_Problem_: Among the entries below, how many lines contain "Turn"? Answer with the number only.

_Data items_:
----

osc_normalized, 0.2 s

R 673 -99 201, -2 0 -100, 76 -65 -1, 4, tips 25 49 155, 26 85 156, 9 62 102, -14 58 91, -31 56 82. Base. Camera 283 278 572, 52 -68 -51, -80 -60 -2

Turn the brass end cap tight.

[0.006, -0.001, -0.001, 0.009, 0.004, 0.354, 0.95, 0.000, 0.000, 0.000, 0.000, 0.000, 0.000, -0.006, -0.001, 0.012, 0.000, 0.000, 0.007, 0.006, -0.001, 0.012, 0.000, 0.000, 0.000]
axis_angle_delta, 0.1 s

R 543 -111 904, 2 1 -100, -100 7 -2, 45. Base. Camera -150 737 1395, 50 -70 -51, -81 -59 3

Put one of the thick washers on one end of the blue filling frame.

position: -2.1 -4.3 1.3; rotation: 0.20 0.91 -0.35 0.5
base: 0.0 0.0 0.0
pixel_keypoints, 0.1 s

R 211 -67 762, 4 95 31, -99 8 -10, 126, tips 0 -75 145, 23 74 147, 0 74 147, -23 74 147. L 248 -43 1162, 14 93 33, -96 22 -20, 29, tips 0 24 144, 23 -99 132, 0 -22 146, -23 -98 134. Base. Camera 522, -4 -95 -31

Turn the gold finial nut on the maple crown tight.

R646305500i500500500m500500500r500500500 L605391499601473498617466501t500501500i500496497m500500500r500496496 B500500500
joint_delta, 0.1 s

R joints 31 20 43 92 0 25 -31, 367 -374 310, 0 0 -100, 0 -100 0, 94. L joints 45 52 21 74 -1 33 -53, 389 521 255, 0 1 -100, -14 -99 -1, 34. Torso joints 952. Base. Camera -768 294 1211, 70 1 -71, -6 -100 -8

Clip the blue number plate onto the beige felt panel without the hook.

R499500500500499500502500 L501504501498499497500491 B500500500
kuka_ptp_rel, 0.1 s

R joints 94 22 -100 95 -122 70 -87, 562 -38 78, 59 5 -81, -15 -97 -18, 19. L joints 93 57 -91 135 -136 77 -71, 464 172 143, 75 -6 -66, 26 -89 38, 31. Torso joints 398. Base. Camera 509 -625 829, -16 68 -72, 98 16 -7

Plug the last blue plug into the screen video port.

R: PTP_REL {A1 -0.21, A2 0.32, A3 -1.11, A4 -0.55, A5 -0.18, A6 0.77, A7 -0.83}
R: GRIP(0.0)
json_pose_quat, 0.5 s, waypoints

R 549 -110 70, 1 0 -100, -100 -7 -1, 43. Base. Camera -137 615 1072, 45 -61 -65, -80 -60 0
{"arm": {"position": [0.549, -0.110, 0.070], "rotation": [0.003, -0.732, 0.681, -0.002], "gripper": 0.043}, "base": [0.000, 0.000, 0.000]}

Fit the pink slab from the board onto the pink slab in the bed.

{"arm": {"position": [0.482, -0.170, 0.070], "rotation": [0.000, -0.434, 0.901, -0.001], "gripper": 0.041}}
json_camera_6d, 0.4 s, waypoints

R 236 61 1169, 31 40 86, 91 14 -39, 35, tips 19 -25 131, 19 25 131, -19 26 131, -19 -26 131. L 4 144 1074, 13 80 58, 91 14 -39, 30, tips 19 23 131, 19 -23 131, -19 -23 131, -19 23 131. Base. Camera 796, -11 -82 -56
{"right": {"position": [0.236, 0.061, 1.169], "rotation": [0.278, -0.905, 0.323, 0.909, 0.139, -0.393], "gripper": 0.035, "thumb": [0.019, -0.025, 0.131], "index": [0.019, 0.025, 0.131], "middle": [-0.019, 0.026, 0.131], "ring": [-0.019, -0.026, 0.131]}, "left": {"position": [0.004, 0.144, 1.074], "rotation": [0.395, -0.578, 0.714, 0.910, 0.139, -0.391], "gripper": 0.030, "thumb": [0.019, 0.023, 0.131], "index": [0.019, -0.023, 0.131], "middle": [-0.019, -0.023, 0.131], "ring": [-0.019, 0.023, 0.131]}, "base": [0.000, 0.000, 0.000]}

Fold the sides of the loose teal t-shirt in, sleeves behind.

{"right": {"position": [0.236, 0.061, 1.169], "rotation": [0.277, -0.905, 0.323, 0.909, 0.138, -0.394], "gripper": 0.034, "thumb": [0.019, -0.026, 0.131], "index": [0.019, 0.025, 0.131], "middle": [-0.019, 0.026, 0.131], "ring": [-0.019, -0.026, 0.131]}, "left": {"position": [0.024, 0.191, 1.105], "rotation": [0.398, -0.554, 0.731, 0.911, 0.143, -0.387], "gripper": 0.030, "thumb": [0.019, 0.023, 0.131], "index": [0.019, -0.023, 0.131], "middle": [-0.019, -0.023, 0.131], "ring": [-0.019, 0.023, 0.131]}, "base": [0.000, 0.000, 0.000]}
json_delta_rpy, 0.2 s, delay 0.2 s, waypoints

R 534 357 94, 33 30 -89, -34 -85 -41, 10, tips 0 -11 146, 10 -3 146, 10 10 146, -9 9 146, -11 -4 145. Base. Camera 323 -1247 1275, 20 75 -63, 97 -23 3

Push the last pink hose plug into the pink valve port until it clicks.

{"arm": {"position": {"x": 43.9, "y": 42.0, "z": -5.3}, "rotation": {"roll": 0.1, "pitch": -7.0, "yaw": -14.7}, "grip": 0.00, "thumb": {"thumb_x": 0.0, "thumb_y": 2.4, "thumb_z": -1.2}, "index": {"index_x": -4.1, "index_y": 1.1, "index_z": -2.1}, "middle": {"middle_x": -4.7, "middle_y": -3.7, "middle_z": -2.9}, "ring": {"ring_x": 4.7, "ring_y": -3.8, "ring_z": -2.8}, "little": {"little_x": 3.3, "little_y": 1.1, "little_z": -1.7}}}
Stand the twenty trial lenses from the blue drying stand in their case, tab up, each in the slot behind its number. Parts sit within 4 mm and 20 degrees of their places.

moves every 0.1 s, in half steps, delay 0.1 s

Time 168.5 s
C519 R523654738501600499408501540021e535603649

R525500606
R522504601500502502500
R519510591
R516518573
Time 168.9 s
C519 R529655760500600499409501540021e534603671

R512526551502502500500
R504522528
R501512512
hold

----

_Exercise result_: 2